Selon Al-Arabiya, l'échéance de 60 jours fixée par Trump à l'Iran expirerait prochainement
L'ultimatum de 60 jours imposé par le président Trump pour les négociations avec l'Iran doit expirer prochainement, selon un rapport de l'agence saoudienne Al-Arabiya. Washington a fixé ce délai strict pour contraindre Téhéran à accepter les termes d'un accord nucléaire et mettre fin aux tensions régionales.
Trump a informé les intermédiaires que « les négociations avec l'Iran ne dureront pas plus de 60 jours. Cette échéance devrait arriver dans les jours à venir, et l'Iran doit répondre rapidement », selon Al-Arabiya.

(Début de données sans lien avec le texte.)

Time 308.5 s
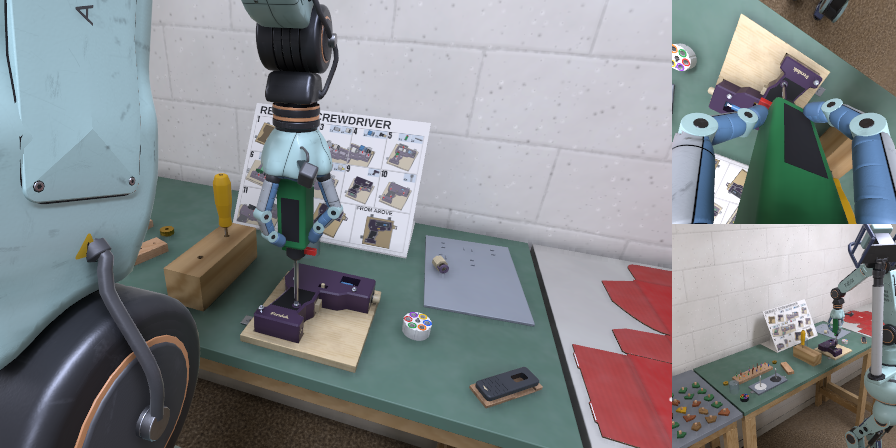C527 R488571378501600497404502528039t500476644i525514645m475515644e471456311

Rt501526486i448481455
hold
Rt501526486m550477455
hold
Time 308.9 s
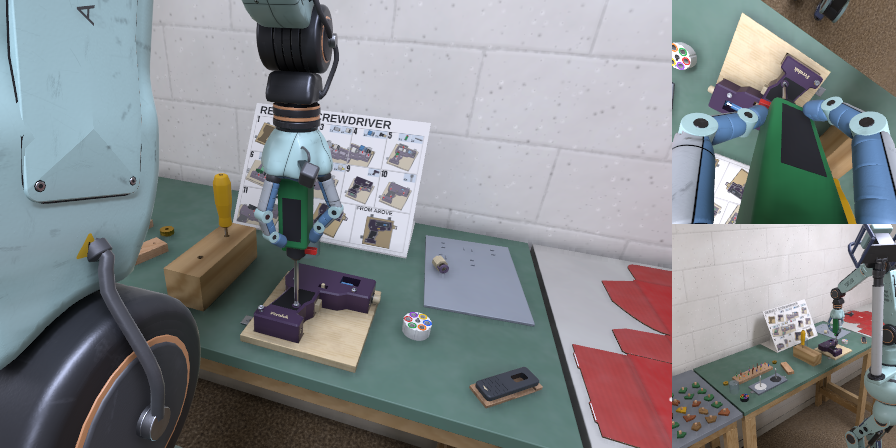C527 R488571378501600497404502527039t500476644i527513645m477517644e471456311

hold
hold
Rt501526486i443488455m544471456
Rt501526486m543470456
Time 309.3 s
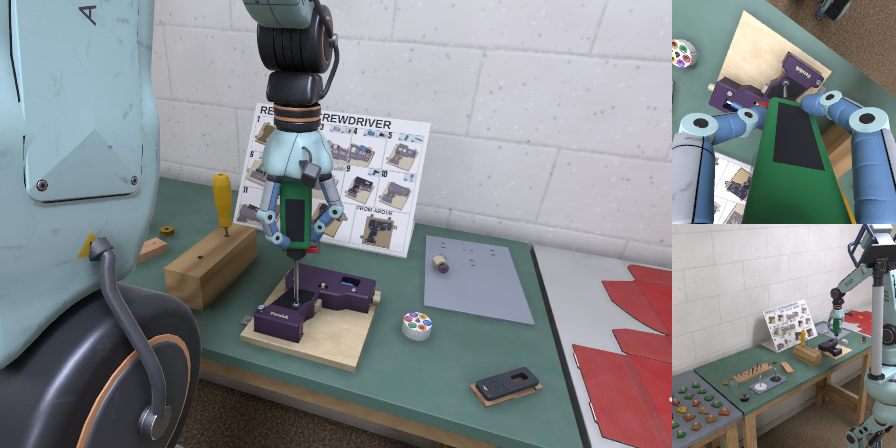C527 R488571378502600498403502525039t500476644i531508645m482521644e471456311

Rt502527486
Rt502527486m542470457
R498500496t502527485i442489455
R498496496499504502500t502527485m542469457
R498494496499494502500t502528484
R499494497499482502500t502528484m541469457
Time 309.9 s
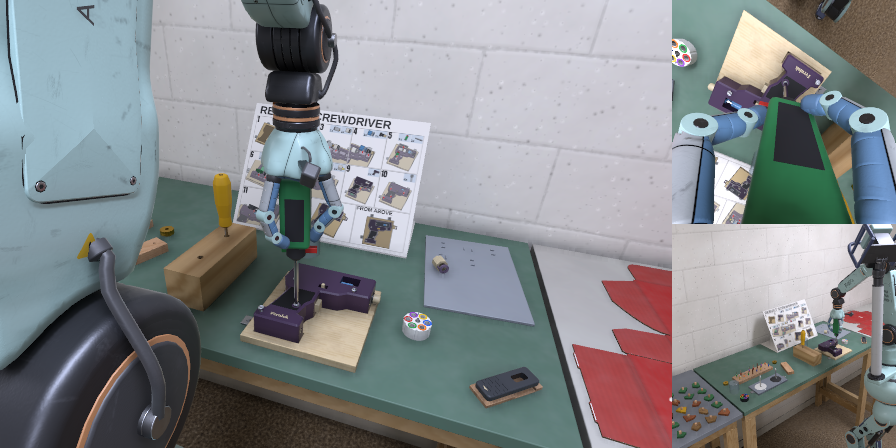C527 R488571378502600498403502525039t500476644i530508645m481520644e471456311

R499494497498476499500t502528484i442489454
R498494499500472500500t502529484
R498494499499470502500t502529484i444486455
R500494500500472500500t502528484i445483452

Le délai de 60 jours actuel représente une deuxième tentative de résoudre le différend nucléaire. Un premier ultimatum fixé en avril 2025 a expiré sans accord, conduisant à une escalade militaire en juin 2025 avec des frappes israéliennes contre l'Iran. La création du nouvel accord préliminaire vise à éviter une répétition de ce scénario.

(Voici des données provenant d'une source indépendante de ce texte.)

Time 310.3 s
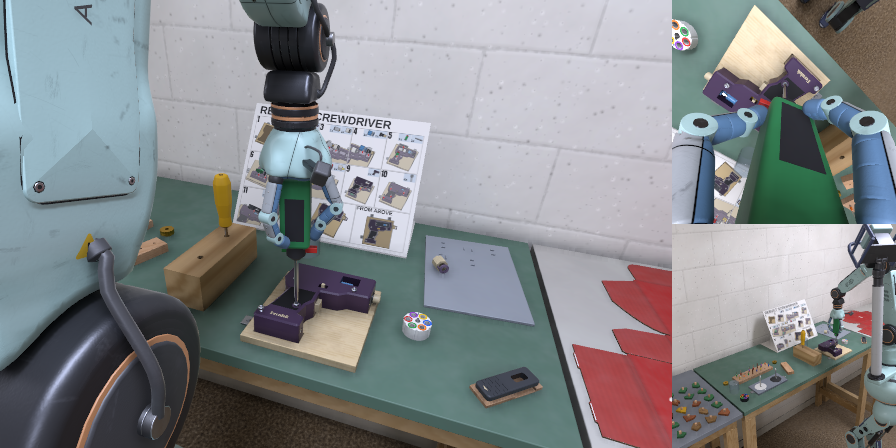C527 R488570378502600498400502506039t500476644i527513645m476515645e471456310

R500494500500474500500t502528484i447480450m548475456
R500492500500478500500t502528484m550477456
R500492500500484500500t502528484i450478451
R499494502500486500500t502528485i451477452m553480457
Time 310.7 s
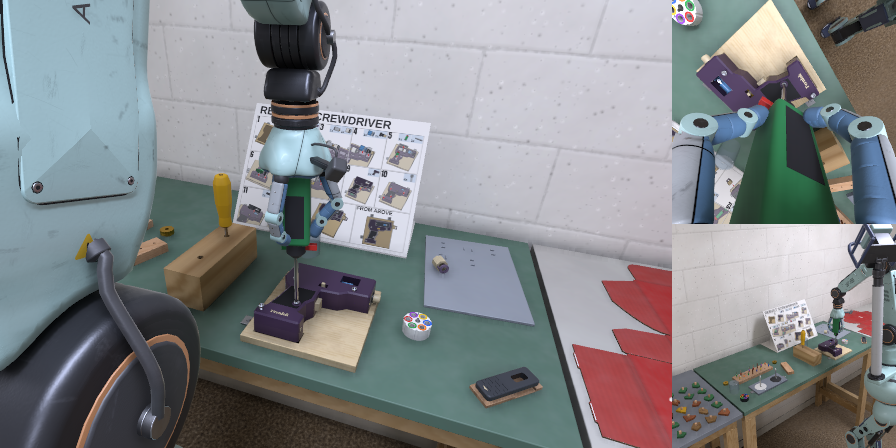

Les négociations entre Washington et Téhéran visent un accord nucléaire définitif et une cessation durable des hostilités. Les deux camps ont conclu un accord préliminaire (mémorandum d'accord) fin mai 2026 pour prolonger le cessez-le-feu pendant 60 jours, permettant de progresser sur les enjeux clés du dossier nucléaire.
L'uranium hautement enrichi reste le cœur du différend. Trump exige le démantèlement complet du programme d'enrichissement iranien. Les autorités iraniennes considèrent l'enrichissement comme non-négociable et insistent sur leur droit à conserver cette capacité dans le cadre d'un accord strict. D'autres points de désaccord incluent la levée des sanctions, le dégel de fonds gelés et la destruction ou le transfert des stocks existants.
La dernière proposition américaine prévoit une assistance pour la construction de réacteurs nucléaires civils et autorise un enrichissement limité via un consortium régional, selon les informations rapportées. L'Iran s'y oppose, affirmant que cela constituerait une ingérence dans sa souveraineté.
Les négociations se déroulent sous médiation omanaise. L'Iran doit présenter sa position définitive avant l'expiration du délai fixé par Washington.